Гарем ефрейтора - Евгений Чебалин
Шрифт:
Интервал:
Закладка:
Понял Шамиль, что не выбраться отсюда уже ни ему, ни его желанной. А потому, прежде чем приготовить себя к последней драке, стал готовиться к единственному в их положении выходу. Изнемогая в затопившем его ужасе происходящего, от чего корчилась в неистовом протесте душа, содрогнулся он нещадно хлестнувшего вдруг пророчества покойного Быкова: «Потом станем душить себя, жен и детей наших…»
… Быков застрелился в сентябре тысяча девятьсот двадцать пятого. Яростно, бело-красными разливами полыхали в это время в палисадниках Щсбелиновки и Бороновки астры, хризантемы. И маленькое лицо начальника облотдела ГПУ Быкова выглядывало из цветочного разноцветья восковой куклой.
Вздутый, фиолетово-синий желвак на его виске, куда вошла пуля, прикрыли бордовым георгином. Развороченную кость с противоположной стороны маскировали астры. Записку, что оставил Быков на столе, сунул потом в нагрудный карман Уборевич. До этого ее прочел Аврамов, который и обнаружил утром Быкова на квартире, невесомо утонувшего в кресле — голова на плече, плечо заляпано застывшей кровяной глазурью.
Уборевич прочел записку несколько раз. В тетрадный лист аккуратным, косо летящим почерком было вписано: «Устал, ждал, пока вы устанете. Не дождался». Уборевич сложил вчетверо, сунул листок в нагрудный карман. Пожал плечами, досадливо уронил:
— Нашел-таки когда… Чегт знает что.
Покосился на Аврамова, сообщившего о самоубийстве Быкова в комиссию по ликвидации бандитизма на Кавказе. Командующий Северо-Кавказским военным округом Уборевич возглавлял ее. Аврамов судорожно сглотнул.
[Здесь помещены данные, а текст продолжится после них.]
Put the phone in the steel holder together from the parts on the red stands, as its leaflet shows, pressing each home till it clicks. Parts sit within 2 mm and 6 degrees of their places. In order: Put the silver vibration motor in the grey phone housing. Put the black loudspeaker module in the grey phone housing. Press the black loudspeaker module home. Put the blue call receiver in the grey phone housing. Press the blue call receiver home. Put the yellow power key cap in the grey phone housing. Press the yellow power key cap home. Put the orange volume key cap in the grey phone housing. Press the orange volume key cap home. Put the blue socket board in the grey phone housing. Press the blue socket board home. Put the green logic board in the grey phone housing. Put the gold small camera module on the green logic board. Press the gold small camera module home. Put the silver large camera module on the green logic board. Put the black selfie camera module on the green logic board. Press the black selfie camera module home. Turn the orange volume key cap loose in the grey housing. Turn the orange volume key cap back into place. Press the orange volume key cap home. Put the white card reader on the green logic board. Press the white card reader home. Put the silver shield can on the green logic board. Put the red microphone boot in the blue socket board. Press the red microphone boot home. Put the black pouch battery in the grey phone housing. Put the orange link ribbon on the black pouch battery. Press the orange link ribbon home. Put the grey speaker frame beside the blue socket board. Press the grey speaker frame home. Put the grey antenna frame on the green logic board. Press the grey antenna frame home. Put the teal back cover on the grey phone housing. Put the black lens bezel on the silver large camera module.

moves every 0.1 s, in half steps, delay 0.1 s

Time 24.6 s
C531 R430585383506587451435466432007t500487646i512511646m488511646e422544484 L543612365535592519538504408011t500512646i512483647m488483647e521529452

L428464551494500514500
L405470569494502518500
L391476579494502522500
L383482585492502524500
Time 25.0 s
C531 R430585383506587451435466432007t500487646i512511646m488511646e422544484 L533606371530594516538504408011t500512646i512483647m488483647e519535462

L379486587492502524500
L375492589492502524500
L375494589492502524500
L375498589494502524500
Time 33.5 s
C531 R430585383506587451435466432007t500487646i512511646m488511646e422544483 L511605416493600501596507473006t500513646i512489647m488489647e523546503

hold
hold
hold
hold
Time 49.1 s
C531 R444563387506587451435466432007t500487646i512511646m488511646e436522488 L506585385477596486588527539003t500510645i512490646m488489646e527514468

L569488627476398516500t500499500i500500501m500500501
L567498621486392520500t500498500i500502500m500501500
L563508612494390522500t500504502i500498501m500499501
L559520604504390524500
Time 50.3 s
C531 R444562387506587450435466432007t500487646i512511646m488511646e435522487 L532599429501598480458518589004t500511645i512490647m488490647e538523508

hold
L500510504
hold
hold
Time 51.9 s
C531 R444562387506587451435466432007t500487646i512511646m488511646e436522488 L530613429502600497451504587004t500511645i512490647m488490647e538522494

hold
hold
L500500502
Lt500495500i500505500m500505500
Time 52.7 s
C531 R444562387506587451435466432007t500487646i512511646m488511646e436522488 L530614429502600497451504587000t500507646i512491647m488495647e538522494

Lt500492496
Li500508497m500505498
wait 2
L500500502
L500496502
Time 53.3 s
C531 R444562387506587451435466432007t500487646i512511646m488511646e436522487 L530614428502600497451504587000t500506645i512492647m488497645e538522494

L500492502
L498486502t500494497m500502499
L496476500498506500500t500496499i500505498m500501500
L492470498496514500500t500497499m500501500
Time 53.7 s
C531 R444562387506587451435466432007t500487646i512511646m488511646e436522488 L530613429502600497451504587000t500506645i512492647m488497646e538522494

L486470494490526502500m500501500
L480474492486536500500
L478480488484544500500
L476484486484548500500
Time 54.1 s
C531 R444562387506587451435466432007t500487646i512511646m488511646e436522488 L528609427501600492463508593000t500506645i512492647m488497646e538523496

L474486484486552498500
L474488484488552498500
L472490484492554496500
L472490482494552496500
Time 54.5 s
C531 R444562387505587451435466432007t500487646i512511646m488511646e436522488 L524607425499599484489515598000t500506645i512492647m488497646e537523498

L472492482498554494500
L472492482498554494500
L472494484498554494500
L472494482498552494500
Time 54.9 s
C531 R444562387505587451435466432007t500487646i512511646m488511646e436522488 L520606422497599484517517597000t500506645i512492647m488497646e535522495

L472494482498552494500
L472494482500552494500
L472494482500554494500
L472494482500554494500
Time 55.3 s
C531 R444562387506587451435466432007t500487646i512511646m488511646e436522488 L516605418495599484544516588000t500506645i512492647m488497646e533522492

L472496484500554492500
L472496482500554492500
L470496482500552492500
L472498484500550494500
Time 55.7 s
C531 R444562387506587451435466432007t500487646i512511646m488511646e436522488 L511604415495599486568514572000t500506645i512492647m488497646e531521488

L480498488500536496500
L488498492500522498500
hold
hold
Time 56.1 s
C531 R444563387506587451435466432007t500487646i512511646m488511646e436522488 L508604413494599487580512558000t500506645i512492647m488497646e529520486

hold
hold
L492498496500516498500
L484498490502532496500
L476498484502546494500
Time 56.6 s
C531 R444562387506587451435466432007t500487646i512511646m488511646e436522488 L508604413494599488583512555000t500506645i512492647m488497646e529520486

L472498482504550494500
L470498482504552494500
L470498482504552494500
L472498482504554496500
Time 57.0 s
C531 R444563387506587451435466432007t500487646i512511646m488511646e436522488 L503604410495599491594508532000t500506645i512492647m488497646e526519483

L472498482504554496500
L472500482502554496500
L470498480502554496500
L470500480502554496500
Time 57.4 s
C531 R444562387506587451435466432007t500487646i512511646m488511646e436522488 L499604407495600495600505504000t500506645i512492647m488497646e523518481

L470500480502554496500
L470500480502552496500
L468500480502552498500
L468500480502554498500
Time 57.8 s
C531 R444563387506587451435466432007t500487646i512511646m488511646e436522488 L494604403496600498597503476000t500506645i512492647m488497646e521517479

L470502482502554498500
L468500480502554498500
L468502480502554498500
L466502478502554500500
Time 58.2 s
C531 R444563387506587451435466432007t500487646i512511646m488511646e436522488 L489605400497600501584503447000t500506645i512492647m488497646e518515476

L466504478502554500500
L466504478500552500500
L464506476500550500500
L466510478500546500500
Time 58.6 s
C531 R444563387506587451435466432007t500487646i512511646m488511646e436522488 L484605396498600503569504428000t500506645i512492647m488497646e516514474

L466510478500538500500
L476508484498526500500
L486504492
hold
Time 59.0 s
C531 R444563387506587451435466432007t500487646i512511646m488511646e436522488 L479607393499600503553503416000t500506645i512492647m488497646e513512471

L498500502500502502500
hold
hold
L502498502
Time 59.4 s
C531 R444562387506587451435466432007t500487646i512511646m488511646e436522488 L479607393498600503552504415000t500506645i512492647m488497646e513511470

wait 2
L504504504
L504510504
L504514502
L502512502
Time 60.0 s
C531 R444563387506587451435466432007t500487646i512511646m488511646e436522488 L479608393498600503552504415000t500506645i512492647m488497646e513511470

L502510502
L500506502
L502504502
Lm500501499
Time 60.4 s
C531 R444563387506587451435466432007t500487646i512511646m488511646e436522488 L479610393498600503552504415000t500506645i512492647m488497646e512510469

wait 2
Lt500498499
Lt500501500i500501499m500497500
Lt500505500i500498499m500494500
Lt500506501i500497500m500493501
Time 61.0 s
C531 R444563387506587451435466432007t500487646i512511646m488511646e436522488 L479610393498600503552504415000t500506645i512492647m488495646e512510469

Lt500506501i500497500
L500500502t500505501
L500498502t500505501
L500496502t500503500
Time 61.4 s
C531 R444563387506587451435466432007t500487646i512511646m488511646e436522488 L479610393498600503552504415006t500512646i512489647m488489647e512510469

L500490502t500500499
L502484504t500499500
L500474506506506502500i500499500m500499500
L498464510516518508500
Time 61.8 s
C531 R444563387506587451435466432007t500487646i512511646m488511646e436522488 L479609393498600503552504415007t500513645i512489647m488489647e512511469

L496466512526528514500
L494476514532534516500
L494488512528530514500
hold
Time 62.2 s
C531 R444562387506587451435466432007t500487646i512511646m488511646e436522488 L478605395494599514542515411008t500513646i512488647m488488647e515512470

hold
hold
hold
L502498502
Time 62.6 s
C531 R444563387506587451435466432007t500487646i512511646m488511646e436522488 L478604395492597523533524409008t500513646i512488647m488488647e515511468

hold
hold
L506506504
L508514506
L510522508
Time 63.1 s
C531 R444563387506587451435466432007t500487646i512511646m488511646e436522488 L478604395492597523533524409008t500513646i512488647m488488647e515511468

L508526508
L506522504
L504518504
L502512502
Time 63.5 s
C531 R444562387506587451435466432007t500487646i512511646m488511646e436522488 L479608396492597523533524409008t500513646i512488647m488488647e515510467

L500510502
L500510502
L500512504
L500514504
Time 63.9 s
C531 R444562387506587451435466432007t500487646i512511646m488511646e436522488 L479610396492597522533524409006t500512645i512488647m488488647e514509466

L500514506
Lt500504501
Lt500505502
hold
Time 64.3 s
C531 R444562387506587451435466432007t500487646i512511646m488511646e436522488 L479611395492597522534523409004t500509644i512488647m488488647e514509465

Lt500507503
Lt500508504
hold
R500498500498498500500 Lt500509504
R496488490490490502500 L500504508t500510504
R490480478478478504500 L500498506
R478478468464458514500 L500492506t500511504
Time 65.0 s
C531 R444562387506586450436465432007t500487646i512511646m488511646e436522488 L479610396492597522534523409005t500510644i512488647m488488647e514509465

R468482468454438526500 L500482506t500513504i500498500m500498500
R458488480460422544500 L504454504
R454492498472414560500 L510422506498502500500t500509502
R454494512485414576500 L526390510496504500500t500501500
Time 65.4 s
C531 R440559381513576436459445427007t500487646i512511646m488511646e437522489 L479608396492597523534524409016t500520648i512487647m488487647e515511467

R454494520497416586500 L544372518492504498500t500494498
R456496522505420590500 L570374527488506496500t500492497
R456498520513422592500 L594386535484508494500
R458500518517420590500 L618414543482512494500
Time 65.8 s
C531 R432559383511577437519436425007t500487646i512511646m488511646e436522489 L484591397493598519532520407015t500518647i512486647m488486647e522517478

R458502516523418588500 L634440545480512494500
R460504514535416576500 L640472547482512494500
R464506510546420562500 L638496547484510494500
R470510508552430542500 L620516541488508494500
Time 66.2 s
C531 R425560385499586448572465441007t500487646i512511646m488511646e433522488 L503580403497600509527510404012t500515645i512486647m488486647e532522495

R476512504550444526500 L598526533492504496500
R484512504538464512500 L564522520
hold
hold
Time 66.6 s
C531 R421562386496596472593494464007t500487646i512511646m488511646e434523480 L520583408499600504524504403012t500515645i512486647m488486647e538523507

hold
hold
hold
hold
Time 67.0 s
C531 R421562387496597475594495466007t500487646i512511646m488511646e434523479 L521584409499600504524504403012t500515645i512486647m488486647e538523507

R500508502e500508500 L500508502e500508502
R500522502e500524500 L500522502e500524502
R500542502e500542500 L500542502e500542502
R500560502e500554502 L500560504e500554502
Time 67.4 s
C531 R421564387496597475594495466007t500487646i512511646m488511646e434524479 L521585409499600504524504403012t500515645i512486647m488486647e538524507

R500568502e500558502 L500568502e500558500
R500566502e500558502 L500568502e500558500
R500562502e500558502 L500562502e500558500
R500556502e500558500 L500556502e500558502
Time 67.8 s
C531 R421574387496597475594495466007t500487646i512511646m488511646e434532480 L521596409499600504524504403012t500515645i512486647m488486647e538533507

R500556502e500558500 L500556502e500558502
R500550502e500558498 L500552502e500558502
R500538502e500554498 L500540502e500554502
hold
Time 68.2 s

Он стоял навытяжку спиной к окну.
— Что-нибудь умнее, сегьезнее этого (постучал пальцем по нагрудному карману) можете сообщить? — с нетерпеливой и жесткой досадой спросил командующий.
Аврамов отрицательно качнул головой — спазмом сдавило горло. Он мог сообщить Уборевичу столь сокрушительно серьезное, что неизвестно, чем обернулись бы похороны Быкова — воинским погребением либо отлучением от партии, политической анафемой в назидание остальным.
Накануне в течение недели в орудийном грохоте, воплях, сполохах огня очищали они от банд и бандпособников Дзумсой, Тазбичи, Газни, Ведучи — аулы Ножай-Юртовского и Веденского округов Чечни. Операцией руководил Уборевич. Задействованы были силы военного округа, милиции, ОГПУ. Стреляли, поджигали сакли, вязали сдававшихся.
К вечеру свезли с окрестностей в Хакмадой и выложили на улице перед сельсоветом тридцать четыре трупа. Среди них были две женщины, шесть стариков и три подростка. Мальцы бросились в рукопашную в последний момент, вынырнули из-за камней, понеслись на милицейскую цепь, легконогие, верткие, с визгом, сверлившим уши. В напружиненных тонких руках синими языками лезвий вспыхивали кинжалы. Их подпустили вплотную, вскочив, приняли на штыки худые тельца.
Один, босоногий, застрял на штыке у Калюжного, дюжего бойца с лопатистыми руками. Калюжный, вытаращив глаза, хекнул, вздернул пацана на штыке, задержал на весу. Штык вспорол брюшину и застрял острием в позвоночнике. Винтовочное цевье дрожало в мозолистых ладонях, в полуметре от Калюжного полыхали, жгли ненавистью и диким страданием пацанячьи мокрые глаза. Их уже заволакивала смертная пелена. Сейчас малец лежал крайним в шеренге. Провалившийся живот разворочен штыком, сизая рвань кишок вспучилась в бурый, облепленный мухами, ком.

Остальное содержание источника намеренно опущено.